Lediglich bis zum Teenageralter halten sich die Infektionen in Grenzen.

Lediglich bis zum Teenageralter halten sich die Infektionen in Grenzen.

(Foto: picture alliance/dpa)

Lange richtet sich der Fokus in der Corona-Pandemie auf offensichtliche Risikogruppen wie Ältere und Vorerkrankte. Doch nun fordern immer mehr Forscher eine fundierte Untersuchung des Infektionsgeschehens bei Kindern und Jugendlichen. Denn das könnte für die gesamte Bevölkerung von Bedeutung sein.

Noch immer scheint es so, als blieben Kinder und Jugendliche bis auf wenige Ausnahmen vom Coronavirus verschont. Doch für den Verlauf der Pandemie gewinnen junge Menschen offenbar immer mehr an Bedeutung. Dieses Bild ergibt sich aus mehreren Studien.

Das US-Center for Disease Control (CDC) kommt beispielsweise zu der Einschätzung, dass Teenager eine wichtige Rolle bei der Corona-Verbreitung spielen. Die Forscher errechneten in einer neuen Studie anhand der 277.285 von März bis September bestätigten Fälle bei Kindern und Jugendlichen in den USA die Inzidenzen in diesen Altersgruppen. Demnach erkrankten Jugendliche doppelt so häufig an Covid-19 wie Kinder: Bei den 12- bis 17-Jährigen gab es 37,4 Fälle auf 100.000. Bei den 5- bis 11-Jährigen waren es 19 Fälle auf 100.000.

Von den Kindern und Jugendlichen, die stationär behandelt werden mussten, hatten 16 Prozent mindestens eine Grunderkrankung.

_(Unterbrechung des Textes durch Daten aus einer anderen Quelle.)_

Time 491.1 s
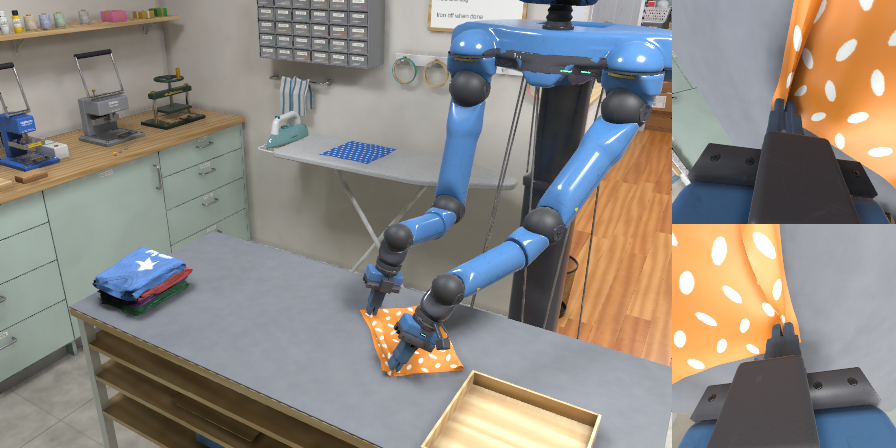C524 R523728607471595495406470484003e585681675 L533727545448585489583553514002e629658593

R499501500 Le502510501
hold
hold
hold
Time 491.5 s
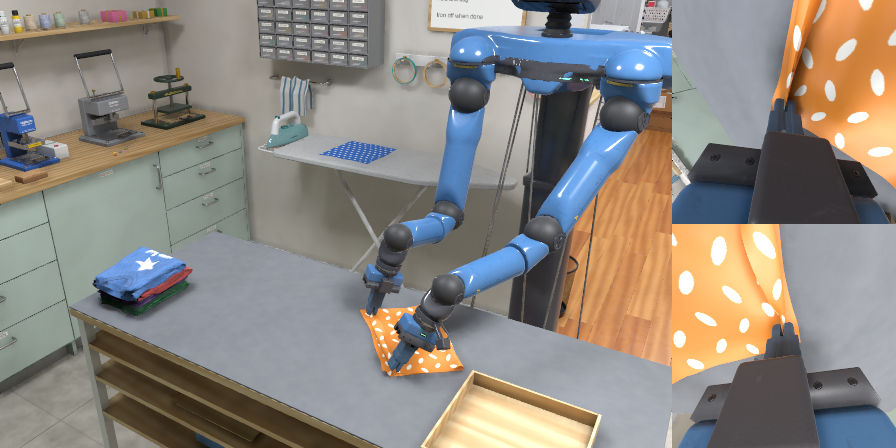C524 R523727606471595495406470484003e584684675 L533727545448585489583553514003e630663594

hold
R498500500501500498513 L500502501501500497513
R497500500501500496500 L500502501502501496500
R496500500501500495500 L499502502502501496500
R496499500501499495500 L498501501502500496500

Bei denen, die auf der Intensivstation behandelt wurden, waren es 27 Prozent und bei den Sterbefällen 28 Prozent. Insgesamt wurden 51 Todesfälle registriert, das waren weniger als 0,1 Prozent, wobei Menschen mit lateinamerikanischen Wurzeln und Schwarze besonders betroffen waren. Die Analyse betrifft die Zeit, in der die meisten Schulen des Landes geschlossen waren.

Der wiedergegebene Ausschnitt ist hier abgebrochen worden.